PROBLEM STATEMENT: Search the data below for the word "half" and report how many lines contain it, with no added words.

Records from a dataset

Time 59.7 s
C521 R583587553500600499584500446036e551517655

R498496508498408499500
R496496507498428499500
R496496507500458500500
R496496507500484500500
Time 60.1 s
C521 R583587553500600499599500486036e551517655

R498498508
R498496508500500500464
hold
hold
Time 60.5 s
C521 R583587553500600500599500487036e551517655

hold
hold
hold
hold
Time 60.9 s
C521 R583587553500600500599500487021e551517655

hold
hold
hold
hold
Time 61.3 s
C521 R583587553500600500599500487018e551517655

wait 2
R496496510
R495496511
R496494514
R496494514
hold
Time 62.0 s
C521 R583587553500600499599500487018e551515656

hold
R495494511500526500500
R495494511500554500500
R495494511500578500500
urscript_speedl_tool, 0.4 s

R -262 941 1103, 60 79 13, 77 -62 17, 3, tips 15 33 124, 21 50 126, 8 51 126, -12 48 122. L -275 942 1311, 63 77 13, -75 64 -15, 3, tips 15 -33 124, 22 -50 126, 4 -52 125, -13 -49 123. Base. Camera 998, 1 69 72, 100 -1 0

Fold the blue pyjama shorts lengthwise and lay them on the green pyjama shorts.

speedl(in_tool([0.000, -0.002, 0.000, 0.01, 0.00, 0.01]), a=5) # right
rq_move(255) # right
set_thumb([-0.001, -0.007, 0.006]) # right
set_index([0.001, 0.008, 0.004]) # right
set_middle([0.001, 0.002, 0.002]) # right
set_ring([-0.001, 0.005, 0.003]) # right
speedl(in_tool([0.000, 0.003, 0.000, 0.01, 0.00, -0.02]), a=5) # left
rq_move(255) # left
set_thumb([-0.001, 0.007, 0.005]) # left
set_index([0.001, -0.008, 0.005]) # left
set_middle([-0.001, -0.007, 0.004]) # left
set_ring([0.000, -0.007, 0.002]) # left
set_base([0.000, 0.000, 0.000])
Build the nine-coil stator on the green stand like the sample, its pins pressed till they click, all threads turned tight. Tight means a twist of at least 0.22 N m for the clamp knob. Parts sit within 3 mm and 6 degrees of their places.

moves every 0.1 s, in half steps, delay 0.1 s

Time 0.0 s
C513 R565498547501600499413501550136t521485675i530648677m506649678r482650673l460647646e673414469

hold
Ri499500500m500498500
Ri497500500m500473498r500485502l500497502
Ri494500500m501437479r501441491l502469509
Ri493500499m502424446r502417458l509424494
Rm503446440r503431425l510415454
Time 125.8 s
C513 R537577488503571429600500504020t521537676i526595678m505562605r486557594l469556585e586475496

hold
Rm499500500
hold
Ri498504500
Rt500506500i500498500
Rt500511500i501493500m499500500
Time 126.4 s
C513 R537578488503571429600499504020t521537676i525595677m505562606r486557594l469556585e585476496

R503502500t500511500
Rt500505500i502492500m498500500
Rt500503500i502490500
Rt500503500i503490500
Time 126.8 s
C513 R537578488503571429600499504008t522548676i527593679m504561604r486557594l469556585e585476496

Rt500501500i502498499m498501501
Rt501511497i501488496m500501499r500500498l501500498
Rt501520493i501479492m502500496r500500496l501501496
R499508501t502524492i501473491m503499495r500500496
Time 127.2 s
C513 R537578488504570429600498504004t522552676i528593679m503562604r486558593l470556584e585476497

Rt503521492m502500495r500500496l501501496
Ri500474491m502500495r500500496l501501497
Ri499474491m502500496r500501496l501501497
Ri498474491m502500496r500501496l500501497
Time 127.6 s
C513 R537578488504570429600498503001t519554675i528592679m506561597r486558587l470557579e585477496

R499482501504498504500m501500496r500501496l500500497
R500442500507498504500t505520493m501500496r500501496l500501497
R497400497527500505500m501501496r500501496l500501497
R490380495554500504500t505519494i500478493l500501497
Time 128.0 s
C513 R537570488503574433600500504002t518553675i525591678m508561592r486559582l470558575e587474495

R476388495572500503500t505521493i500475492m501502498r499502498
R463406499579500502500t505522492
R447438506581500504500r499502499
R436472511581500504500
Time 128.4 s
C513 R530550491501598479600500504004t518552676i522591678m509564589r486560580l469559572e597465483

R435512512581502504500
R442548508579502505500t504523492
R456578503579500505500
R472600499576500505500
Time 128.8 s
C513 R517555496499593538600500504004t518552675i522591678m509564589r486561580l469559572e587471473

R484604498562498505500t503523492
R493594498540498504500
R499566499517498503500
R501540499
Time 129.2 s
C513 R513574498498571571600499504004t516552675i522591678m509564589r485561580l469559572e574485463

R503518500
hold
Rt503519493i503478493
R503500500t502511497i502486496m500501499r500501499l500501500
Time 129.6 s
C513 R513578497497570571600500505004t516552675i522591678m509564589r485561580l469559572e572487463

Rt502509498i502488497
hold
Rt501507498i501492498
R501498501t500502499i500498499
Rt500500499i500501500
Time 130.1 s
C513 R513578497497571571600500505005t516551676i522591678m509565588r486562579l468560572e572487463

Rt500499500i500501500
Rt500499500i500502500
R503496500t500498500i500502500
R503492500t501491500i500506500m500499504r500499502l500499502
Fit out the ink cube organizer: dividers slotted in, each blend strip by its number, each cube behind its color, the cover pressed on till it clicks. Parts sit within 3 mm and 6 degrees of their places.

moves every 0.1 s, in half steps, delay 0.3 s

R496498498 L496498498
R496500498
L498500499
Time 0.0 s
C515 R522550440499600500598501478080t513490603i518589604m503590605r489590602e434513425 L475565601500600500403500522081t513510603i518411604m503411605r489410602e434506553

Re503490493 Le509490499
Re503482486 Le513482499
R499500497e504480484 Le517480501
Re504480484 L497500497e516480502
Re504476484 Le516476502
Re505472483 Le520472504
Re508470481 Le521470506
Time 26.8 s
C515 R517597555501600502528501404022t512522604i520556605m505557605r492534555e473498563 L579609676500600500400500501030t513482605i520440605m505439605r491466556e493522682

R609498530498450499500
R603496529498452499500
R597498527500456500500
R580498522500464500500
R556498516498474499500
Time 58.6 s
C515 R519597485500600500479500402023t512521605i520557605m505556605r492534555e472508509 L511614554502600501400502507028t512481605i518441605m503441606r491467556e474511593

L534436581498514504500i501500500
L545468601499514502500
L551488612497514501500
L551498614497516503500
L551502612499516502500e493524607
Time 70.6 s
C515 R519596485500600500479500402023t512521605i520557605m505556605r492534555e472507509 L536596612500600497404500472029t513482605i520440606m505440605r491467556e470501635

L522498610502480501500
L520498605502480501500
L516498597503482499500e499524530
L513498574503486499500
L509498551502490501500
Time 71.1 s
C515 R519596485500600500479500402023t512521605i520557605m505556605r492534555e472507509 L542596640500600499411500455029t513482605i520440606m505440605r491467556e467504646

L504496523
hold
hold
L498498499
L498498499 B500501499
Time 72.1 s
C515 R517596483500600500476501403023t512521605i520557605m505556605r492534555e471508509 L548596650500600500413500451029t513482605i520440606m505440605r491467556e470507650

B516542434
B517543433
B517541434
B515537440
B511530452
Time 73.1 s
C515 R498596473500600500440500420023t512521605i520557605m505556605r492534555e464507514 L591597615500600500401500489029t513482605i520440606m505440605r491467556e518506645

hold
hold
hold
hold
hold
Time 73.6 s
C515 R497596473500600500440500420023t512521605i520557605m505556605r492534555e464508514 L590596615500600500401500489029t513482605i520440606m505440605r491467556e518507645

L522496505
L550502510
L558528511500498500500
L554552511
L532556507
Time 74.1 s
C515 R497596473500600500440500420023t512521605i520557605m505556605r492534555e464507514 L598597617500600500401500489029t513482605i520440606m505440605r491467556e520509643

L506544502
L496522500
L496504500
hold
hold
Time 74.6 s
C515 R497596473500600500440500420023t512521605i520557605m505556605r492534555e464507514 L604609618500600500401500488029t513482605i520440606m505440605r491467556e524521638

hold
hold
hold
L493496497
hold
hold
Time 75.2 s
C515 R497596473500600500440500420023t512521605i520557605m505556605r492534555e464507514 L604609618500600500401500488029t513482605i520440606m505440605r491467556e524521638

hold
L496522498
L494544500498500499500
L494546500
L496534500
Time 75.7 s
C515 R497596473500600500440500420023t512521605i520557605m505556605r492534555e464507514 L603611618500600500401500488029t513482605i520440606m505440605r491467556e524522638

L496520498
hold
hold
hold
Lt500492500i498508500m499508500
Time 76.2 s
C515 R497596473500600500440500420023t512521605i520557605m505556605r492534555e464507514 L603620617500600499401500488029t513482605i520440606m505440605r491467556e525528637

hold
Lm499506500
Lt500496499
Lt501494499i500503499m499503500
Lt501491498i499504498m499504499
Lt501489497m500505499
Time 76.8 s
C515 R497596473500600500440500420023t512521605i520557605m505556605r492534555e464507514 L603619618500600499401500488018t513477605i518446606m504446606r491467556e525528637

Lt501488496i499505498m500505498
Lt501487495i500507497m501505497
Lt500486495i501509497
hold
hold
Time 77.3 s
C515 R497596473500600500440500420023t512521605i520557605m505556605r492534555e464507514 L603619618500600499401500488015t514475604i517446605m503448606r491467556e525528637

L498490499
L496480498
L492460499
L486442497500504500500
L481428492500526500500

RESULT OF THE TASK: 2